There are two schools of thought for writing a book; plotting and pantsing (writing by the seat of your pants). I’m very much a Type A personality. Hence, lots of plotting. When I go to plot a story, it looks something like this:
That being said, I can plot all I want and the story still doesn’t always go according to plan. Characters show up that I didn’t know existed. In my first manuscript I completed, Books and Dreams, I had a young lady start her own used bookstore (my childhood dream) and everything is going wrong, from the electricity not turned on to a clogged toilet. Dealing with the toilet, water sloshed over her new shoes. A voice calls from the doorway. “Ah, the glamorous life of a business owner. Toilet cleaning is so not in my job description.” Who was this voice? It was the heroine’s cousin who is helping her run the bookstore. Who knew? I didn’t know she had a cousin. And one with a snarky voice as well. The cousin turned out to be a shoulder to cry on, a shove in the right direction when the heroine needed it, and a woman worthy of her own story some day.
As writers write, we discover things about ourselves we never knew. I would have thought I was a planner, a plotter, through and through. When I went to write my first novella, Divorce, Interrupted, I discovered I could pantser with the rest of them. I sat down at the computer and that story wrote itself. Whoosh! 20,000 words in no time at all. From then on, I’ve been pantsing my shorter works and just plotting the full-length novels. It is my system and it seems to be working. Except…
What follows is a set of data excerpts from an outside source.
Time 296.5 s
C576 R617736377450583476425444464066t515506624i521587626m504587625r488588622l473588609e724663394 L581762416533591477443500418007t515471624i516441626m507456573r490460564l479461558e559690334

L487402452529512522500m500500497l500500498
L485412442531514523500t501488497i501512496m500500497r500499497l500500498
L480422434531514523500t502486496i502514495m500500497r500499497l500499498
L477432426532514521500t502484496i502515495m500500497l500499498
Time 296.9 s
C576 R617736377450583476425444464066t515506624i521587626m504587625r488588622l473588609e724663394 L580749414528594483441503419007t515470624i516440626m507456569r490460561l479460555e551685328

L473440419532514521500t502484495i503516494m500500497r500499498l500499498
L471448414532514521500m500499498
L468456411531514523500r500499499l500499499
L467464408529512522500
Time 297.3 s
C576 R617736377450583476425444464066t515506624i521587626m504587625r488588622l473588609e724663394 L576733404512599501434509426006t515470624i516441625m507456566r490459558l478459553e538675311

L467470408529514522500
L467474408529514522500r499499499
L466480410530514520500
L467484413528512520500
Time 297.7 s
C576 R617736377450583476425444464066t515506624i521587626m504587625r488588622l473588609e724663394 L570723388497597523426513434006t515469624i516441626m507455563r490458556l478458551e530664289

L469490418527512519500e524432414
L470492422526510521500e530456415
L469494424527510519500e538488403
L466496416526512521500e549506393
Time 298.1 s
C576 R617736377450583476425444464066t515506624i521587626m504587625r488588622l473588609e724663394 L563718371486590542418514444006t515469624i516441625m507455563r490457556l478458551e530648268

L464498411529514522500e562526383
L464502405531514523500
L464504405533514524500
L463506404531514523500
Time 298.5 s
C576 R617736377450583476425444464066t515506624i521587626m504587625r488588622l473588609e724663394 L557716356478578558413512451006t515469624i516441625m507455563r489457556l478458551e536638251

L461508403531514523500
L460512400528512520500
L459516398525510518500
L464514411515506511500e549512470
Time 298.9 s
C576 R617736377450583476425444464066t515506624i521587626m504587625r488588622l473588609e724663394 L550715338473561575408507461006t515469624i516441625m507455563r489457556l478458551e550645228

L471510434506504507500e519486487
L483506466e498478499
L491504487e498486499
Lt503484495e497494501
When it does not. For the Summertime on Main Street boxed set I had no idea of who my characters were, the plot of the story, a title, nothing. Then I was lucky enough to go back to my old hometown and see my writing ladies. They let me brainstorm my story over lunch. It reminded me of how much I missed that connection and them. I can’t use all the ideas they had that day, but it was an enormous step in the right direction to get started on Retreat, Interrupted.
Do you plot and plan or go with the flow?
Jill James, plotter and planner…sometimes.